Deemed supply invoices
When online marketplaces act as deemed suppliers of goods a situation arises when it is necessary to issue invoices from a merchant to a marketplace. Let’s examine the invoicing rules for deemed supply in the EU and the UK.
Deemed supply meaning is described as a sale where tax responsibilities are transferred to a facilitator such as a marketplace or payment provider. In terms of quality, delivery, or other question it is a seller or owner of goods who is in charge of the sale. But for VAT collection and remittance purposes, an obligation is transferred to a facilitator of sales.
1. Intra-EU deemed supply
When non-EU businesses sell via the marketplace and goods are shipped within the EU, Marketplace is a deemed supplier. That means, that a Seller needs to issue an invoice to a marketplace. According to EU rules, it is an exempted supply, so it needs to be mentioned in the invoice as “exempted” or “exempted deemed supplier provision”.
A Seller may issue a consolidated invoice for monthly sales dated the last day of the month or multiple invoices for each sale.
We suggest issuing invoices for each country of destination of the goods.
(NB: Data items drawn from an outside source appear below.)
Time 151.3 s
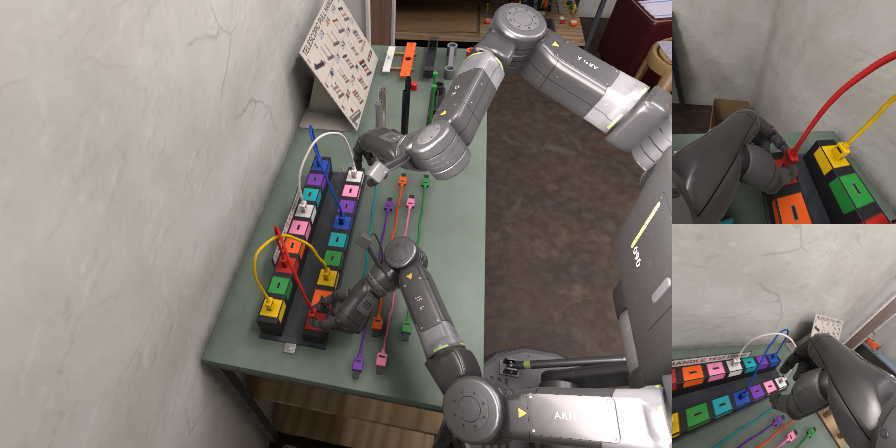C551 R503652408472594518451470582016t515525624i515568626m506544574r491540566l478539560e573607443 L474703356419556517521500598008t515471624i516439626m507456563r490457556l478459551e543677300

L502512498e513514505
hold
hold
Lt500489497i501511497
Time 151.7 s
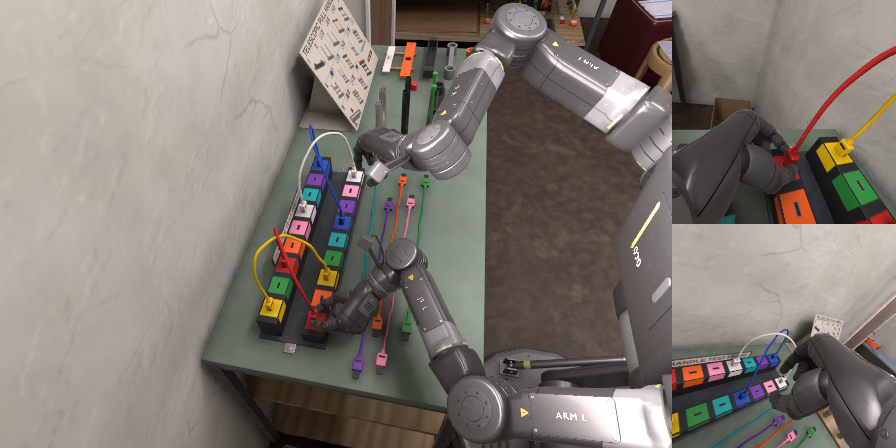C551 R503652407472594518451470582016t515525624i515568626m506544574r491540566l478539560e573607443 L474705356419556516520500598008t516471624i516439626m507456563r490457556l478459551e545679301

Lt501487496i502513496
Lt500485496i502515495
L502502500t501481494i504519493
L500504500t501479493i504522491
Use either a VAT number of an online marketplace in a Member state of identification when you don’t use a marketplace fulfillment center or use a VAT number of a Marketplace where its fulfillment center is situated.
What VAT number to use?
A Seller must use a VAT number of the country from where they dispatch goods, if goods are dispatched from a marketplace warehouse use the corresponding country VAT number. In case a marketplace doesn’t have a VAT number in the dispatch country use their main EU VAT number.
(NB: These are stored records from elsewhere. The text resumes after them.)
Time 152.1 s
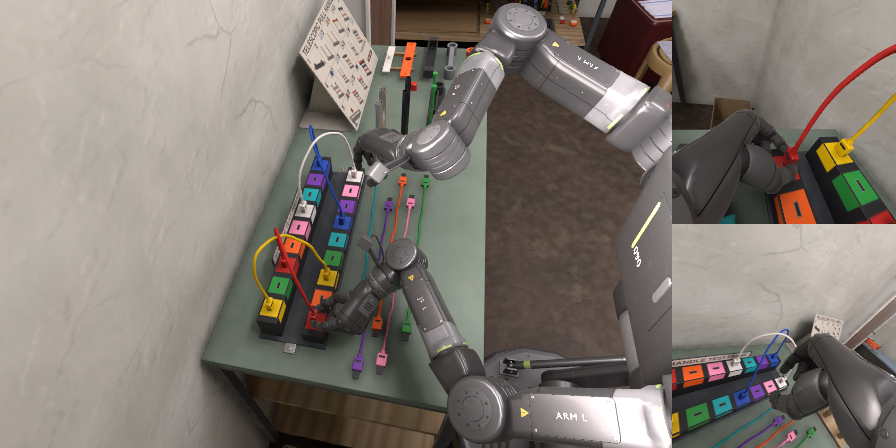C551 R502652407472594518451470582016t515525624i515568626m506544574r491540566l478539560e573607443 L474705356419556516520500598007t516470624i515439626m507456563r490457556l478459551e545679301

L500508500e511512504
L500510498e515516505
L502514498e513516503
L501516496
In case when parties decided to use the self-billing option, a marketplace should follow the same rules.
Note: If you agree with a Marketplace to use a self-billing scheme – you don’t have a right to issue an invoice for the same supply, you must use an invoice issued by Marketplace.
Such invoice must be shown in a VAT return of the country where this supply occurs in spite of this supply being exempt.
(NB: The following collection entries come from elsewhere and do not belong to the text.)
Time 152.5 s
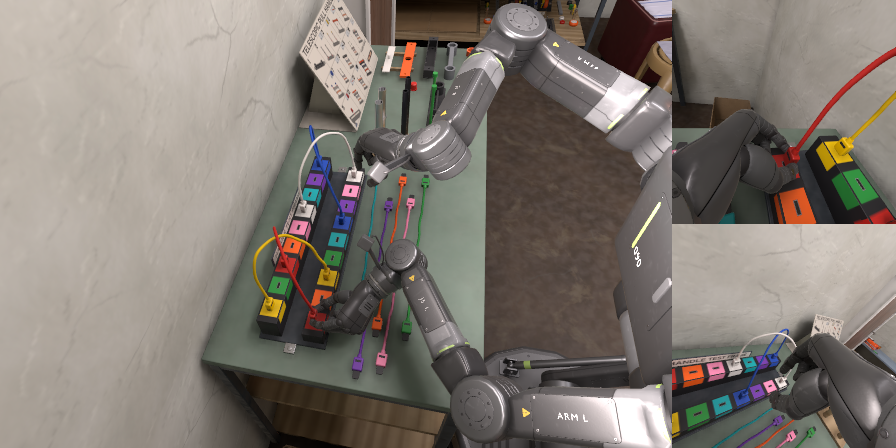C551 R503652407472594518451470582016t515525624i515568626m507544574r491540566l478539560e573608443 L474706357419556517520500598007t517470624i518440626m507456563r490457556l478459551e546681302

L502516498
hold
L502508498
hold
2. Import of Low-value goods to the EU deemed supply
For B2B sales of goods, the place of supply is where the shipment starts. In a situation when shipment starts outside of the EU such supply is seen as out of the scope of EU VAT. That means that there is no need to issue a VAT invoice between the Seller and Marketplace for the import of low-value goods. As a Seller, you need to attach a commercial invoice to the parcel but it is not a VAT invoice.
3. Intra- the UK deemed supply
When a non-UK business uses Marketplace to sell goods to private individuals, such supply is split into two transactions: first B2B between Seller and Marketplace and second B2C between a marketplace and a final customer. How to document the first transaction?
There is no obligation for a Seller to issue an invoice for B2B deemed supply. But if a seller chooses to issue an invoice there are several requirements:
- Note that deemed supply in the UK is zero-rated in contrast to the EU (exempt). That means that you must state the VAT rate of 0% in your invoice. You may issue a consolidated invoice for a month. Because a VAT invoice needs to be issued within 30 days of the sale.
4. Import into Great Britain under £135 + 20% VAT (deemed supply)
Note that other rules may apply when you import to Northern Ireland.
Import via Marketplace goods under £135, such sale is an LVG deemed provision. Such sales are seen as deemed for the UK registered sellers and non-UK sellers.
Seller reports such sales in the departure country VAT return as a 0% VAT (export) supply. A Seller has no obligation to issue a UK VAT invoice between Seller and Marketplace.
A seller needs to issue a commercial invoice with an intrinsic value of the goods and attach this invoice to a parcel for customs purposes with a note “VAT collected under Marketplace scheme”.
What is deemed supply in VAT?
Deemed supplies provisions are a sale that is split into two sales: the first one is between a seller and a facilitator without VAT or with 0 VAT and the second is between a facilitator and customer. Even when the Seller transfer VAT obligations to a marketplace he may need to declare such sales in a VAT or a sales tax return. For example, a US seller sells medical devices to French customers via a French marketplace. The seller stores goods in a French warehouse. Such supplies fall under the definition of deemed supply. That means that for VAT purposes the Marketplace will be a seller to a final customer and remit VAT.